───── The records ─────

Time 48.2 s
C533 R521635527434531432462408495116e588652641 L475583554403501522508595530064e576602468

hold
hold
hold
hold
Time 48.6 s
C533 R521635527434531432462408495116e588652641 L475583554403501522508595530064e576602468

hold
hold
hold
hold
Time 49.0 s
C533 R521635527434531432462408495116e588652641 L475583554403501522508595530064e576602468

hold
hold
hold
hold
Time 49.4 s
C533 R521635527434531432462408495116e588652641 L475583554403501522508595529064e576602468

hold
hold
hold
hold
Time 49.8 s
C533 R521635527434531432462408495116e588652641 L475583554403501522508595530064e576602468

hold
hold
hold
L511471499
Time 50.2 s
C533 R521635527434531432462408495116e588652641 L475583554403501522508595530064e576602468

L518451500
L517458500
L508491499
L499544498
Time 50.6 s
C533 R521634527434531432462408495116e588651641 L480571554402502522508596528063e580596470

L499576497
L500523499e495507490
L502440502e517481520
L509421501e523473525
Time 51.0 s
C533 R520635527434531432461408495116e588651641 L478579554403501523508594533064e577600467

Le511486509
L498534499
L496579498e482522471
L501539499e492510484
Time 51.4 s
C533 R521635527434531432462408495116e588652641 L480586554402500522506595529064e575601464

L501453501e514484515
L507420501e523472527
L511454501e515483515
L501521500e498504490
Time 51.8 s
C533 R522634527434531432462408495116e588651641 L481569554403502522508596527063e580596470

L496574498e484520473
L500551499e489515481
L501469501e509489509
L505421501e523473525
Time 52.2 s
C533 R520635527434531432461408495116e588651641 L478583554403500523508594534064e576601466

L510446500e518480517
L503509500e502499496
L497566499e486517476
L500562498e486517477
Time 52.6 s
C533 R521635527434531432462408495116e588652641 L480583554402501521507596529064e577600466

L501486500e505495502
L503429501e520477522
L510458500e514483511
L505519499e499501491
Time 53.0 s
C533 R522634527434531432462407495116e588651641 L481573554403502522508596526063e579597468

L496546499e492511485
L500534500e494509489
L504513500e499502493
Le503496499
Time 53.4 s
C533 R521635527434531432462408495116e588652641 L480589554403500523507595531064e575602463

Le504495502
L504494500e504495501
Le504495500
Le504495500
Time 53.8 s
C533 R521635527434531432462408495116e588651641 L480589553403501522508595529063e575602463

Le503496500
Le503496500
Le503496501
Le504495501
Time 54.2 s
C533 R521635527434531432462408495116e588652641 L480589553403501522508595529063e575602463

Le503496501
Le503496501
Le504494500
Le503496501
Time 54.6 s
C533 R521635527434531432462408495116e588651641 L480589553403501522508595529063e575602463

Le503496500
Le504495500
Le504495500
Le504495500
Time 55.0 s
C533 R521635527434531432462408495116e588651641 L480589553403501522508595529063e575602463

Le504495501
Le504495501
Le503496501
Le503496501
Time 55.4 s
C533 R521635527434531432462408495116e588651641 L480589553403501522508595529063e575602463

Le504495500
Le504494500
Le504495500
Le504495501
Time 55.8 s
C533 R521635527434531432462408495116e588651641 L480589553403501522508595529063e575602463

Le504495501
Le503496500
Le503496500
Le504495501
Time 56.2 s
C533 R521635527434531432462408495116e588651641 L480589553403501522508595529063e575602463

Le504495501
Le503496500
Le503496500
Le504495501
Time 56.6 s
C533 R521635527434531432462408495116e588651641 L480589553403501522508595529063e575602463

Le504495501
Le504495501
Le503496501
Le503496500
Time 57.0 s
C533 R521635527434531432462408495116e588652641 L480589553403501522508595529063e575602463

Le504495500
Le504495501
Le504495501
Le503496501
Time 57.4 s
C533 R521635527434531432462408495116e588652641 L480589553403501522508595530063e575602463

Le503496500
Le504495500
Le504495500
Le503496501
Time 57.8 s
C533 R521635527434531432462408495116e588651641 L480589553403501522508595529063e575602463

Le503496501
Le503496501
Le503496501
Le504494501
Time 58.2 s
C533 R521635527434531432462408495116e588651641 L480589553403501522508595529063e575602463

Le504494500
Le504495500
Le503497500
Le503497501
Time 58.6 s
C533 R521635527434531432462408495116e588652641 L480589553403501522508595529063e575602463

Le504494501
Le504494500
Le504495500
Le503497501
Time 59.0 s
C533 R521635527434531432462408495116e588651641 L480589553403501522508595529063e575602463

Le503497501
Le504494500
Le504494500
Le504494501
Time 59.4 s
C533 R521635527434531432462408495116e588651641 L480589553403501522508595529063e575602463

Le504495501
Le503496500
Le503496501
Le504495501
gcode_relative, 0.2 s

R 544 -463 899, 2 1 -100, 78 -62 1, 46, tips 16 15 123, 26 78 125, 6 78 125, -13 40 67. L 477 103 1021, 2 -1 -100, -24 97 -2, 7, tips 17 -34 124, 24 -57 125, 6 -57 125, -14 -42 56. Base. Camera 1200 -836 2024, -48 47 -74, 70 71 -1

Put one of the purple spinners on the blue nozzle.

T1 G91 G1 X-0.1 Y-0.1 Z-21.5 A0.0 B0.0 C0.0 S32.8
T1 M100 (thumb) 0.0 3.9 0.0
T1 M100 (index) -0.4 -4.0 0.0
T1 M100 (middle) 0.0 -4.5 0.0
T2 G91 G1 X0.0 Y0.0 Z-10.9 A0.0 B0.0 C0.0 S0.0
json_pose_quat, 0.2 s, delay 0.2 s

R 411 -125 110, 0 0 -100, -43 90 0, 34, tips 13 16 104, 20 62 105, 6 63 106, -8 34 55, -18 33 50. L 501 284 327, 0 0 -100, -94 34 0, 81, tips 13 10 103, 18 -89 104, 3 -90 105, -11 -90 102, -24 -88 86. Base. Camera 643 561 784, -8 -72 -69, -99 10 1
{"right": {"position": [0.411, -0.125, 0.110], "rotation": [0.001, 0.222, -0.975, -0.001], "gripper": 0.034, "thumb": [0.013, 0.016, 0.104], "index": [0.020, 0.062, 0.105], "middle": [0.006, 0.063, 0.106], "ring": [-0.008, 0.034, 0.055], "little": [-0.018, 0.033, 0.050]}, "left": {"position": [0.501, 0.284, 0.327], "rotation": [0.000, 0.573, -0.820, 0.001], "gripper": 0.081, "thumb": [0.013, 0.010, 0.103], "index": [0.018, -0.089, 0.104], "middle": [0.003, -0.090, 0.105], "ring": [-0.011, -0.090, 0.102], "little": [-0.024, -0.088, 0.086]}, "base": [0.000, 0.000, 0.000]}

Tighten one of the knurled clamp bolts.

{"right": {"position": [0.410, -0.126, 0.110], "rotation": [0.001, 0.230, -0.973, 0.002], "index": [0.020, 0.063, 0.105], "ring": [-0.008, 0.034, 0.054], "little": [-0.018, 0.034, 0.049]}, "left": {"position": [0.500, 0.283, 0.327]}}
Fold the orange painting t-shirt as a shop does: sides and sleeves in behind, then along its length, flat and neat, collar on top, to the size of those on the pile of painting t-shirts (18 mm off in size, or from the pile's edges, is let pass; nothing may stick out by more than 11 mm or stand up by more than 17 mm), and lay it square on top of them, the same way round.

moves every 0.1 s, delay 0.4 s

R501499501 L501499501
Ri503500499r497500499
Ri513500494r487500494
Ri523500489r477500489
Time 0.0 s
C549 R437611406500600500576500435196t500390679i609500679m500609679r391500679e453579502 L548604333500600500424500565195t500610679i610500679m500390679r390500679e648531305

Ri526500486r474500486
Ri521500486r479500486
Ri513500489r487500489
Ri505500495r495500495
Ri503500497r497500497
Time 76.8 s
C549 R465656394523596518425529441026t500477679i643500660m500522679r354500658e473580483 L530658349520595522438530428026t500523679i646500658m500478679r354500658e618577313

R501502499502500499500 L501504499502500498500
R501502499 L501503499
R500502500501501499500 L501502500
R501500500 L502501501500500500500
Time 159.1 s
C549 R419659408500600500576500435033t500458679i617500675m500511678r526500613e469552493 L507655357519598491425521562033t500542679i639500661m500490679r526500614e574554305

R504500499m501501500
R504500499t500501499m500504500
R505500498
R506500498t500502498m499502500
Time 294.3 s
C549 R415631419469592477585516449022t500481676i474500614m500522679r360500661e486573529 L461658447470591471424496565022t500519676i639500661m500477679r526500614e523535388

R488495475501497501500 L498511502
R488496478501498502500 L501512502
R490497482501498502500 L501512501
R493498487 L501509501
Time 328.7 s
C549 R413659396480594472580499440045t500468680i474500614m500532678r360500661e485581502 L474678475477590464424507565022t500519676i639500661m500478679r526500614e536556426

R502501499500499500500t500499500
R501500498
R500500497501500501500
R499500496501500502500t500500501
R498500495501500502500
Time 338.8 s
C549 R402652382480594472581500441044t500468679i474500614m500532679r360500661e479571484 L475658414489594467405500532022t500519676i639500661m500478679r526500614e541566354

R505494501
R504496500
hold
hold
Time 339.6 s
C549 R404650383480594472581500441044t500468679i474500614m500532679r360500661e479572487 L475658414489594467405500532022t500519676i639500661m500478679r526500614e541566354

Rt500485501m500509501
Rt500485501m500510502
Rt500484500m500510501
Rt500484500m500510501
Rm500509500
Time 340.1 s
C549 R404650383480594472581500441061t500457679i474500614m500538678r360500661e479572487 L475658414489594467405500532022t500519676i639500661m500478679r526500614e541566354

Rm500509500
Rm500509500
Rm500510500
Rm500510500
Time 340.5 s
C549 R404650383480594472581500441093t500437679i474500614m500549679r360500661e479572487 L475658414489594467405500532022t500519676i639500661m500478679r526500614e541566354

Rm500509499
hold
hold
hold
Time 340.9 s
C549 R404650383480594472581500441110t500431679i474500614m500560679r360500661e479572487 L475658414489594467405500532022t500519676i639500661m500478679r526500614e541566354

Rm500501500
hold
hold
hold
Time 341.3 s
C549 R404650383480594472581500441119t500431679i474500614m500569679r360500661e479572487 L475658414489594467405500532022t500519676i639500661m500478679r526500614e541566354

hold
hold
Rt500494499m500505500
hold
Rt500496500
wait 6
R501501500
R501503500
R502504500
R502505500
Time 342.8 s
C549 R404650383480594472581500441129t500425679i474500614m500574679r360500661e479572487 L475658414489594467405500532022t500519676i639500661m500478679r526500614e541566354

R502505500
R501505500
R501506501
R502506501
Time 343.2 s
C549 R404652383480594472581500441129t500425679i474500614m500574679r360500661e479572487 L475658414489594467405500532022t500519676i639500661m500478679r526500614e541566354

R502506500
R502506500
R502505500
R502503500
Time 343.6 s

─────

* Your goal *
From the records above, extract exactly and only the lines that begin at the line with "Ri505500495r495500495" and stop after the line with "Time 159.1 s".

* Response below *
Ri505500495r495500495
Ri503500497r497500497
Time 76.8 s
C549 R465656394523596518425529441026t500477679i643500660m500522679r354500658e473580483 L530658349520595522438530428026t500523679i646500658m500478679r354500658e618577313

R501502499502500499500 L501504499502500498500
R501502499 L501503499
R500502500501501499500 L501502500
R501500500 L502501501500500500500
Time 159.1 s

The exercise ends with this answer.